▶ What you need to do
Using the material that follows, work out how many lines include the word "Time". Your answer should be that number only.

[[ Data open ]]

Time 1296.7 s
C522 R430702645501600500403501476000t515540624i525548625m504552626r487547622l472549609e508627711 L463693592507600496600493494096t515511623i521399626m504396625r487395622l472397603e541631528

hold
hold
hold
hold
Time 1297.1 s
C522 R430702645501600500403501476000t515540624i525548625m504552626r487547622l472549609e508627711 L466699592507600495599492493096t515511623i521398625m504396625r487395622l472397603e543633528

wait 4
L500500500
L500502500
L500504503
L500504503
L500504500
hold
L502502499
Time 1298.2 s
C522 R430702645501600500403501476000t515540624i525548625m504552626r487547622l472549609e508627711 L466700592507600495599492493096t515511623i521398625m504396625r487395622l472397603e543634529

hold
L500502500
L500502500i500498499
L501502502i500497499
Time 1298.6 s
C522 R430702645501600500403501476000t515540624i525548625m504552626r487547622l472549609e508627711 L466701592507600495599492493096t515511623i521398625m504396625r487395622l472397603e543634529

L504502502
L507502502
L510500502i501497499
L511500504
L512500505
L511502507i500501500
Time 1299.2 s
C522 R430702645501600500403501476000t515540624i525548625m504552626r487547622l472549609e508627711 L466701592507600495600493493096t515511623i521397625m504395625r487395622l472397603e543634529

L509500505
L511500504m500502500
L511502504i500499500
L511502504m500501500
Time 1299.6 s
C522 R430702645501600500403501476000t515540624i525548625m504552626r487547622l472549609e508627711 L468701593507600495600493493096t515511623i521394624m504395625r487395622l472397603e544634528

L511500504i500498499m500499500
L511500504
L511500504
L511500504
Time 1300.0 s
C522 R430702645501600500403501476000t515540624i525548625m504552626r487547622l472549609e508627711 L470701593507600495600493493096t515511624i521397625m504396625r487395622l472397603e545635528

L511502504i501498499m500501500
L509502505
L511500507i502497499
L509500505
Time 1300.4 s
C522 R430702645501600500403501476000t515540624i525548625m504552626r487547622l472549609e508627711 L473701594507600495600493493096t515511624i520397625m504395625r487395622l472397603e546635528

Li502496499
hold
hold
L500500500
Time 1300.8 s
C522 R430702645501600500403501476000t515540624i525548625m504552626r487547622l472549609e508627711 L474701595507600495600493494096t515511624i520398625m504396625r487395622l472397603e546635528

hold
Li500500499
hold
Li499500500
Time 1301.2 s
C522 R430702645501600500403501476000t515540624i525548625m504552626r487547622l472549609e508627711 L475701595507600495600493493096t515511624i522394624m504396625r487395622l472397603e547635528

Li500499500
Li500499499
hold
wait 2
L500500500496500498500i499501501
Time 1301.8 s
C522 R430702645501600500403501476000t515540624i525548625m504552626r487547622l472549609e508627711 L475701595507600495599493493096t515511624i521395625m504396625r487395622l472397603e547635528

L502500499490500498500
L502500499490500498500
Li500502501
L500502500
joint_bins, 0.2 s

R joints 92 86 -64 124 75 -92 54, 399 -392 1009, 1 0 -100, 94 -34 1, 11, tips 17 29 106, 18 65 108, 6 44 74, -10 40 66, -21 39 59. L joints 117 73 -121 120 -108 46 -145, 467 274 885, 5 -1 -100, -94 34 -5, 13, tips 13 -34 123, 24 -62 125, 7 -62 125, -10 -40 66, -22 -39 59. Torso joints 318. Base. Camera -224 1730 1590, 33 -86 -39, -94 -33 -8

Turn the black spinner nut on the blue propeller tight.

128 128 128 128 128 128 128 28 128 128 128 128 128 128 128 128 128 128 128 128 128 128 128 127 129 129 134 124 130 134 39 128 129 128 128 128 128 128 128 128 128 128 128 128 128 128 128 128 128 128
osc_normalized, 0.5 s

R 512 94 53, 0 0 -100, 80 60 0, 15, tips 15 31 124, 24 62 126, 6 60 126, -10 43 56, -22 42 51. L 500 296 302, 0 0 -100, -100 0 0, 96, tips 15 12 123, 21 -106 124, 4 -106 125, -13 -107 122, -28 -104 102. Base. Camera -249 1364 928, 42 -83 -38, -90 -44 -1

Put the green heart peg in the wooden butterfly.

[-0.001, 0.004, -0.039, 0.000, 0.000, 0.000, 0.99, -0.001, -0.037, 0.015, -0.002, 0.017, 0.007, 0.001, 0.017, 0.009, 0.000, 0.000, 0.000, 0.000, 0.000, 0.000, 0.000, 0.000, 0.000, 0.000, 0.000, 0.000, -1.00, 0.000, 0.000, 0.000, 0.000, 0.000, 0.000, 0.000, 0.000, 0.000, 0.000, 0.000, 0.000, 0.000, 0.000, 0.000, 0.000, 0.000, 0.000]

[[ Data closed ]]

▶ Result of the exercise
11